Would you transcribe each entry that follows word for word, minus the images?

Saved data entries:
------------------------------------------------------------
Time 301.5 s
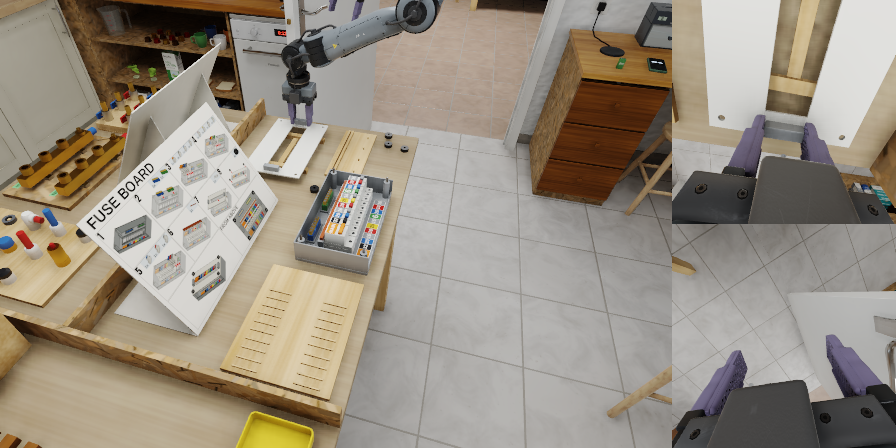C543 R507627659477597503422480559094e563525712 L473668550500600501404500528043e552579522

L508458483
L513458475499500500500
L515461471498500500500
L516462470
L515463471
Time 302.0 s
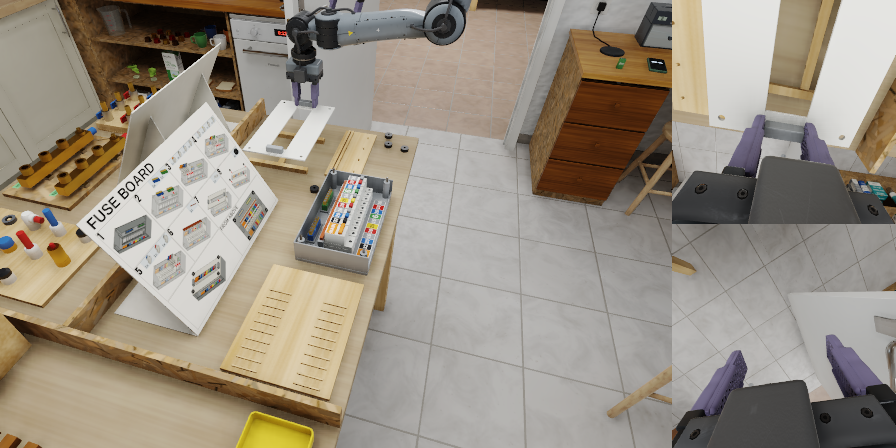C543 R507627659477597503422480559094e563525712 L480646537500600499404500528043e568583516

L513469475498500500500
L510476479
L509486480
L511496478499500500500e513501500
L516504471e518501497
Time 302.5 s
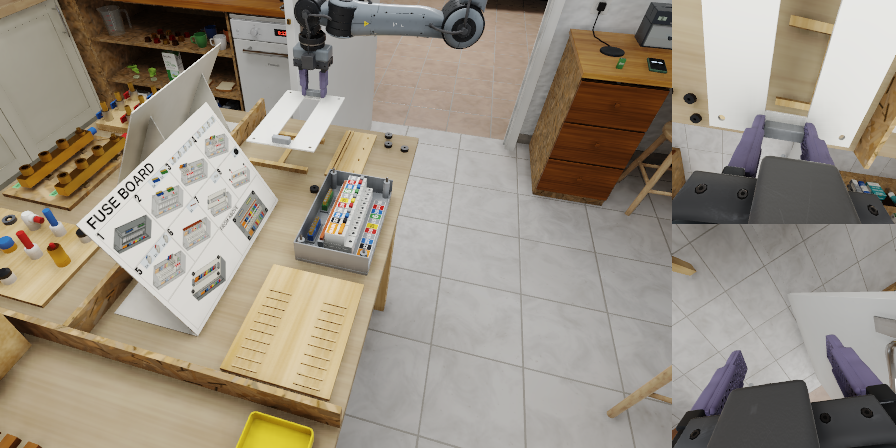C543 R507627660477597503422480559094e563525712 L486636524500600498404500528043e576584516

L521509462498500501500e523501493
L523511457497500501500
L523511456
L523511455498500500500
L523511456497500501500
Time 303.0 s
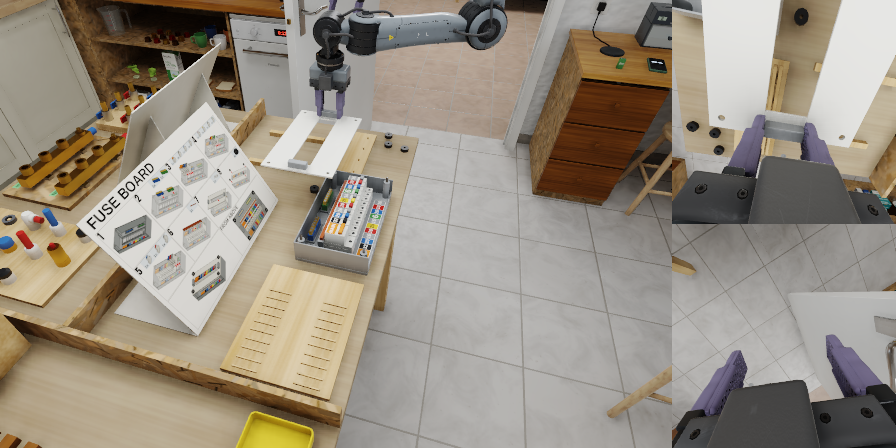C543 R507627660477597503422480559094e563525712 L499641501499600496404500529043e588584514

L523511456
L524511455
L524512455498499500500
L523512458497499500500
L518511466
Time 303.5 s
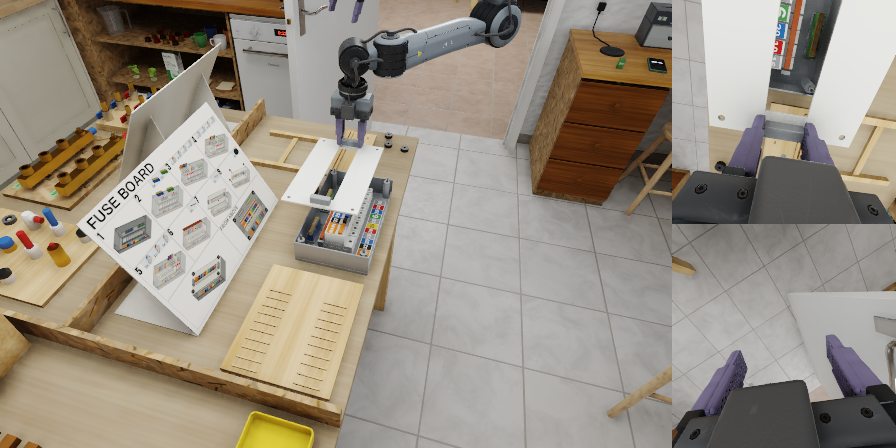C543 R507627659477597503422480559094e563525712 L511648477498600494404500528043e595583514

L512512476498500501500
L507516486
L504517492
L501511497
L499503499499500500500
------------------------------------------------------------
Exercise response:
Time 301.5 s
C543 R507627659477597503422480559094e563525712 L473668550500600501404500528043e552579522

L508458483
L513458475499500500500
L515461471498500500500
L516462470
L515463471
Time 302.0 s
C543 R507627659477597503422480559094e563525712 L480646537500600499404500528043e568583516

L513469475498500500500
L510476479
L509486480
L511496478499500500500e513501500
L516504471e518501497
Time 302.5 s
C543 R507627660477597503422480559094e563525712 L486636524500600498404500528043e576584516

L521509462498500501500e523501493
L523511457497500501500
L523511456
L523511455498500500500
L523511456497500501500
Time 303.0 s
C543 R507627660477597503422480559094e563525712 L499641501499600496404500529043e588584514

L523511456
L524511455
L524512455498499500500
L523512458497499500500
L518511466
Time 303.5 s
C543 R507627659477597503422480559094e563525712 L511648477498600494404500528043e595583514

L512512476498500501500
L507516486
L504517492
L501511497
L499503499499500500500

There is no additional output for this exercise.